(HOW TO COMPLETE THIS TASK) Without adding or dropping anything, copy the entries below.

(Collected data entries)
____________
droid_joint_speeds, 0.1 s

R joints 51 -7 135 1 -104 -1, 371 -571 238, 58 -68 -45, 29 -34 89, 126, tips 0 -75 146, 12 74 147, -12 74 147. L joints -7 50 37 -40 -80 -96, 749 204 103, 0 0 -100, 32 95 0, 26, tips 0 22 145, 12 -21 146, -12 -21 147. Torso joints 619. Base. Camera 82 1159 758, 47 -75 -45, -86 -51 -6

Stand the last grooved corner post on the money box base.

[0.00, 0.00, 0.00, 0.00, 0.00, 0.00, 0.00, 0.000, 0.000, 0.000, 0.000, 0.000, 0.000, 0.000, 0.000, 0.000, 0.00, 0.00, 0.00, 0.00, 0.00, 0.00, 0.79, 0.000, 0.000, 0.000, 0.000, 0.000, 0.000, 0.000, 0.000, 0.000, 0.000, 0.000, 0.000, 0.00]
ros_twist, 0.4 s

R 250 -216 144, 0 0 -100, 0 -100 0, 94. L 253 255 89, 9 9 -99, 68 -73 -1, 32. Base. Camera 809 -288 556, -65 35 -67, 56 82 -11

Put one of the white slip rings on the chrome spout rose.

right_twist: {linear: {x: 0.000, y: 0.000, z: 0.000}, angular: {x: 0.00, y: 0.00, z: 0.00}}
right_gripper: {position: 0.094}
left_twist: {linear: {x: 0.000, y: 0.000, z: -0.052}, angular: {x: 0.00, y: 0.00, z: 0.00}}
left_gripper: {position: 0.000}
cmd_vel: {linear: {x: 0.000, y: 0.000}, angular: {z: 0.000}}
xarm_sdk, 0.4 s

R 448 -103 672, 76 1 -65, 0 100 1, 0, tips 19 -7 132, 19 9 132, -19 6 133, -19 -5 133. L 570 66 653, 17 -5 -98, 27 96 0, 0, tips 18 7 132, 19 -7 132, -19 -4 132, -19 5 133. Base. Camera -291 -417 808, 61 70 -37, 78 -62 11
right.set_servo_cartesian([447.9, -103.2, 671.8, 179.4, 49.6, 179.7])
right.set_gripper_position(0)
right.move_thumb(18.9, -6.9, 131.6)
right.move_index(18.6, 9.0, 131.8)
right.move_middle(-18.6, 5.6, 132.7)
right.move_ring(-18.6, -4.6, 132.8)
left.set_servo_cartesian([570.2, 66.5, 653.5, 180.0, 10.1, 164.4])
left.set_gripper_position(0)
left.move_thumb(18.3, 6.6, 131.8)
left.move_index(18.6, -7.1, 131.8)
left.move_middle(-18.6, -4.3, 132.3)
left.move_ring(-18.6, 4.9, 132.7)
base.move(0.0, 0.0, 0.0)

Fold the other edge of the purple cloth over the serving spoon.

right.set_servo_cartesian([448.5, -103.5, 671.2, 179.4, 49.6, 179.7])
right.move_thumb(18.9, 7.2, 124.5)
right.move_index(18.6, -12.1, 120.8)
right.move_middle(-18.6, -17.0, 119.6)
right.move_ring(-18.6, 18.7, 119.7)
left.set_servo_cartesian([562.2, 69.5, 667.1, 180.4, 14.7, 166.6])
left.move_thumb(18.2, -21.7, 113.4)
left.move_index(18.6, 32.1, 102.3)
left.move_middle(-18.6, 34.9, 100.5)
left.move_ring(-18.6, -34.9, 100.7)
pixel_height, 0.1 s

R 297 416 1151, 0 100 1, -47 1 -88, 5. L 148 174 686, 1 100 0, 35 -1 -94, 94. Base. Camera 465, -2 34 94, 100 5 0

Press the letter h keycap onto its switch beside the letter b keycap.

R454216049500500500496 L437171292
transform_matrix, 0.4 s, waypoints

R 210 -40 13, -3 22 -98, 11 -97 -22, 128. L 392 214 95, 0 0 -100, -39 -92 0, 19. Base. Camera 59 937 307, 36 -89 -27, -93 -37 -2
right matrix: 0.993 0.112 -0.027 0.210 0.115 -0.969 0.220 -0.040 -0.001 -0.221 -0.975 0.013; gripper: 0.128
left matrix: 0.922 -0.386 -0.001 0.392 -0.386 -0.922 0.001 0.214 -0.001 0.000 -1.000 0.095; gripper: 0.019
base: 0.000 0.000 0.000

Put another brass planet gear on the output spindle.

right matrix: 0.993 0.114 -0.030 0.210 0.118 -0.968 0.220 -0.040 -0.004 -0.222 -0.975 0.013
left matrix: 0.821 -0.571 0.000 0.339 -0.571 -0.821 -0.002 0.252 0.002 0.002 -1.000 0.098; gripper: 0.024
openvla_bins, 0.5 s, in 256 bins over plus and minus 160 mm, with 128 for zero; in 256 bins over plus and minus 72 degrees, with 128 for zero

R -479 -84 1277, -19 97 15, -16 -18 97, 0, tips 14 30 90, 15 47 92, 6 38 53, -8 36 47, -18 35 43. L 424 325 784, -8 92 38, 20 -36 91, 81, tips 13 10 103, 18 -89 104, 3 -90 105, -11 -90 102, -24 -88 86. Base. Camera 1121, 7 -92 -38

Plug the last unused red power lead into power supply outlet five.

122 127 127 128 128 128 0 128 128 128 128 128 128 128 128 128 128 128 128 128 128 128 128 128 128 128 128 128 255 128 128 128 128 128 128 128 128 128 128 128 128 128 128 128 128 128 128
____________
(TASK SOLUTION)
droid_joint_speeds, 0.1 s

R joints 51 -7 135 1 -104 -1, 371 -571 238, 58 -68 -45, 29 -34 89, 126, tips 0 -75 146, 12 74 147, -12 74 147. L joints -7 50 37 -40 -80 -96, 749 204 103, 0 0 -100, 32 95 0, 26, tips 0 22 145, 12 -21 146, -12 -21 147. Torso joints 619. Base. Camera 82 1159 758, 47 -75 -45, -86 -51 -6

Stand the last grooved corner post on the money box base.

[0.00, 0.00, 0.00, 0.00, 0.00, 0.00, 0.00, 0.000, 0.000, 0.000, 0.000, 0.000, 0.000, 0.000, 0.000, 0.000, 0.00, 0.00, 0.00, 0.00, 0.00, 0.00, 0.79, 0.000, 0.000, 0.000, 0.000, 0.000, 0.000, 0.000, 0.000, 0.000, 0.000, 0.000, 0.000, 0.00]
ros_twist, 0.4 s

R 250 -216 144, 0 0 -100, 0 -100 0, 94. L 253 255 89, 9 9 -99, 68 -73 -1, 32. Base. Camera 809 -288 556, -65 35 -67, 56 82 -11

Put one of the white slip rings on the chrome spout rose.

right_twist: {linear: {x: 0.000, y: 0.000, z: 0.000}, angular: {x: 0.00, y: 0.00, z: 0.00}}
right_gripper: {position: 0.094}
left_twist: {linear: {x: 0.000, y: 0.000, z: -0.052}, angular: {x: 0.00, y: 0.00, z: 0.00}}
left_gripper: {position: 0.000}
cmd_vel: {linear: {x: 0.000, y: 0.000}, angular: {z: 0.000}}
xarm_sdk, 0.4 s

R 448 -103 672, 76 1 -65, 0 100 1, 0, tips 19 -7 132, 19 9 132, -19 6 133, -19 -5 133. L 570 66 653, 17 -5 -98, 27 96 0, 0, tips 18 7 132, 19 -7 132, -19 -4 132, -19 5 133. Base. Camera -291 -417 808, 61 70 -37, 78 -62 11
right.set_servo_cartesian([447.9, -103.2, 671.8, 179.4, 49.6, 179.7])
right.set_gripper_position(0)
right.move_thumb(18.9, -6.9, 131.6)
right.move_index(18.6, 9.0, 131.8)
right.move_middle(-18.6, 5.6, 132.7)
right.move_ring(-18.6, -4.6, 132.8)
left.set_servo_cartesian([570.2, 66.5, 653.5, 180.0, 10.1, 164.4])
left.set_gripper_position(0)
left.move_thumb(18.3, 6.6, 131.8)
left.move_index(18.6, -7.1, 131.8)
left.move_middle(-18.6, -4.3, 132.3)
left.move_ring(-18.6, 4.9, 132.7)
base.move(0.0, 0.0, 0.0)

Fold the other edge of the purple cloth over the serving spoon.

right.set_servo_cartesian([448.5, -103.5, 671.2, 179.4, 49.6, 179.7])
right.move_thumb(18.9, 7.2, 124.5)
right.move_index(18.6, -12.1, 120.8)
right.move_middle(-18.6, -17.0, 119.6)
right.move_ring(-18.6, 18.7, 119.7)
left.set_servo_cartesian([562.2, 69.5, 667.1, 180.4, 14.7, 166.6])
left.move_thumb(18.2, -21.7, 113.4)
left.move_index(18.6, 32.1, 102.3)
left.move_middle(-18.6, 34.9, 100.5)
left.move_ring(-18.6, -34.9, 100.7)
pixel_height, 0.1 s

R 297 416 1151, 0 100 1, -47 1 -88, 5. L 148 174 686, 1 100 0, 35 -1 -94, 94. Base. Camera 465, -2 34 94, 100 5 0

Press the letter h keycap onto its switch beside the letter b keycap.

R454216049500500500496 L437171292
transform_matrix, 0.4 s, waypoints

R 210 -40 13, -3 22 -98, 11 -97 -22, 128. L 392 214 95, 0 0 -100, -39 -92 0, 19. Base. Camera 59 937 307, 36 -89 -27, -93 -37 -2
right matrix: 0.993 0.112 -0.027 0.210 0.115 -0.969 0.220 -0.040 -0.001 -0.221 -0.975 0.013; gripper: 0.128
left matrix: 0.922 -0.386 -0.001 0.392 -0.386 -0.922 0.001 0.214 -0.001 0.000 -1.000 0.095; gripper: 0.019
base: 0.000 0.000 0.000

Put another brass planet gear on the output spindle.

right matrix: 0.993 0.114 -0.030 0.210 0.118 -0.968 0.220 -0.040 -0.004 -0.222 -0.975 0.013
left matrix: 0.821 -0.571 0.000 0.339 -0.571 -0.821 -0.002 0.252 0.002 0.002 -1.000 0.098; gripper: 0.024
openvla_bins, 0.5 s, in 256 bins over plus and minus 160 mm, with 128 for zero; in 256 bins over plus and minus 72 degrees, with 128 for zero

R -479 -84 1277, -19 97 15, -16 -18 97, 0, tips 14 30 90, 15 47 92, 6 38 53, -8 36 47, -18 35 43. L 424 325 784, -8 92 38, 20 -36 91, 81, tips 13 10 103, 18 -89 104, 3 -90 105, -11 -90 102, -24 -88 86. Base. Camera 1121, 7 -92 -38

Plug the last unused red power lead into power supply outlet five.

122 127 127 128 128 128 0 128 128 128 128 128 128 128 128 128 128 128 128 128 128 128 128 128 128 128 128 128 255 128 128 128 128 128 128 128 128 128 128 128 128 128 128 128 128 128 128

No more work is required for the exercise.